Когда я составил антологию «Строфы века» для перевода на английский, Марина Влади сама вызвалась переправить машинопись за границу. Она вступила в Компартию Франции и после этого могла проходить таможню без досмотра. Хотя в машинописи ничего слишком уж нелегального не было, но для таможенников хватило бы и того, что это машинопись. Да еще килограммов десять. Мы с Володей тащили ее в сумке, держа каждый за свою ручку.
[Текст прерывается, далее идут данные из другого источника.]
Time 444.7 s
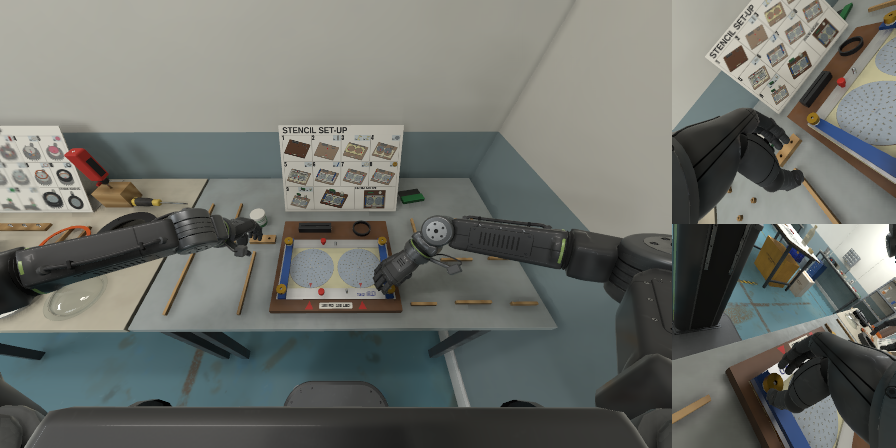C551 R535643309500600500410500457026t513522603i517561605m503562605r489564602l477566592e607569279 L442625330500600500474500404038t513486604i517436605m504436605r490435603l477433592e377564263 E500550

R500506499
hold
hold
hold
Потом Марина перехватила у нас всю русскую поэзию от символистов до Бродского, соединив обе ручки и покачивая бедрами чуть больше чем обычно и блистая улыбкой, пронесла сумку через границу с такой легкостью, как будто она была наполнена лебяжьим пухом, еще и помахала нам свободной рукой. Так что русская поэзия должна быть благодарна ей не только за Володю.
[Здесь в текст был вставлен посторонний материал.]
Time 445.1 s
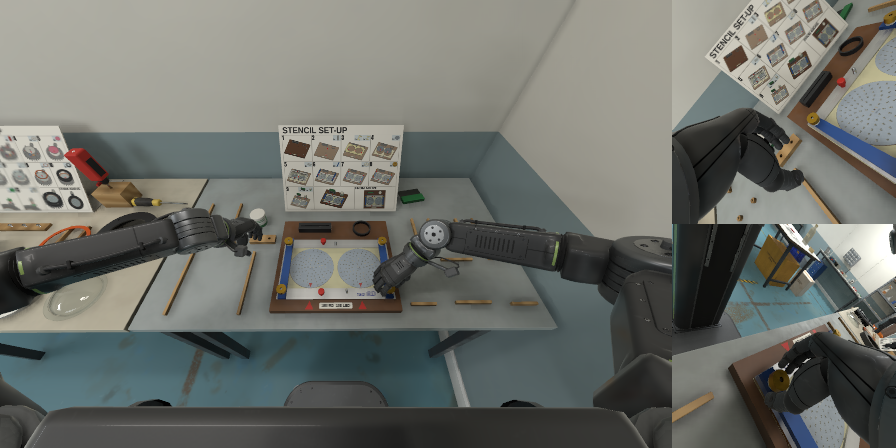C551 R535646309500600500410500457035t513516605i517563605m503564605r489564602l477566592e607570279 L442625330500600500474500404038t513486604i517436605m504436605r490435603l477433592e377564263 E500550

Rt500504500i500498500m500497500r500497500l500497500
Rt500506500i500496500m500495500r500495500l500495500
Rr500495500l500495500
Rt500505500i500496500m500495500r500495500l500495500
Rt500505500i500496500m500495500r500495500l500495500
Марина назвала свою книгу «Владимир, или Прерванный полет». Но все эти тридцать лет, которые мы прожили без Володи, их двойной полет на сером волке сквозь чащу домыслов, сплетен и преданий продолжался и продолжается. А из окон и на родине, и всюду, куда судьба заносит русских людей, звучат песни нашего Ивана-царевича, многие из которых станут фольклором будущего, и среди них:
А на нейтральной полосе цветы
Необычайной красоты.
Доживем ли мы до того, когда вся наша большая Земля станет нейтральной полосой, где никто никого не убивает?
Евгений ЕВТУШЕНКО
Не прерванный полет
Ты несвободины
нахлебался,
но сказкой родины
навек остался.
Иван-царевичем
летишь, не глядя,
на волке реющем
с Мариной Влади.
Что выше смелости –
сквозь кривотолки
удрать от серости
на сером волке.
Кто не высовывается,
тот будет в жиже,
а жизнь Высоцкого –
в Москве, в Париже,
и в Магадане,
и в Бодайбо.
Тебя годами
скрутить – слабо!
Царевич в свитере,
ты выжил в драме
и между свитами
и царями.
Ты познакомил
народ с народом.
Унасекомил
всех морд по мордам.
И привередливые
твои кони
страну проветривали
в разгоне.
А песни совести
и печали
к свободе собственной
нас приучали.
Кто были первыми,
те – навсегда.
Полет не прерванный –
твоя звезда.
Владимир Высоцкий
Я не люблю
Я не люблю фатального исхода,
От жизни никогда не устаю.
Я не люблю любое время года,
Когда веселых песен не пою.
Я не люблю холодного цинизма,
В восторженность не верю, и еще –
Когда чужой мои читает письма,
Заглядывая мне через плечо.
Я не люблю, когда – наполовину
Или когда прервали разговор.
Я не люблю, когда стреляют в спину,
Я также против выстрелов в упор.
Я ненавижу сплетни в виде версий,
Червей сомненья, почестей иглу,
Или – когда всё время против шерсти,
Или – когда железом по стеклу.
Я не люблю уверенности сытой –
Уж лучше пусть откажут тормоза.
Досадно мне, что слово «честь» забыто
И что в чести наветы за глаза.
Когда я вижу сломанные крылья,
Нет жалости во мне – и неспроста:
Я не люблю насилья и бессилья,
Вот только жаль распятого Христа.
Я не люблю себя, когда я трушу,
И не терплю, когда невинных бьют.
Я не люблю, когда мне лезут в душу,
Тем более – когда в нее плюют.
Я не люблю манежи и арены:
На них мильон меняют по рублю.
Пусть впереди большие перемены –
Я это никогда не полюблю!
Конец 1968
* * * Я несла свою Беду
По весеннему по льду.
Подломился лед – душа оборвалася,
Камнем под воду пошла,
А Беда, хоть тяжела, –
А за острые края задержалася.
И Беда с того вот дня
Ищет по свету меня,
Слухи ходят вместе с ней – с Кривотолками.
А что я не умерла,
Знала голая ветла
Да еще – перепела с перепелками.
Кто ж из них сказал ему,
Господину моему, –
Только выдали меня, проболталися.
И, от страсти сам не свой,
Он отправился за мной,
А за ним – Беда с Молвой увязалися.
Он настиг меня, догнал,
Обнял, на руки поднял,
Рядом с ним в седле Беда ухмылялася…
Но остаться он не мог –
Был всего один денек,
А Беда – на вечный срок задержалася.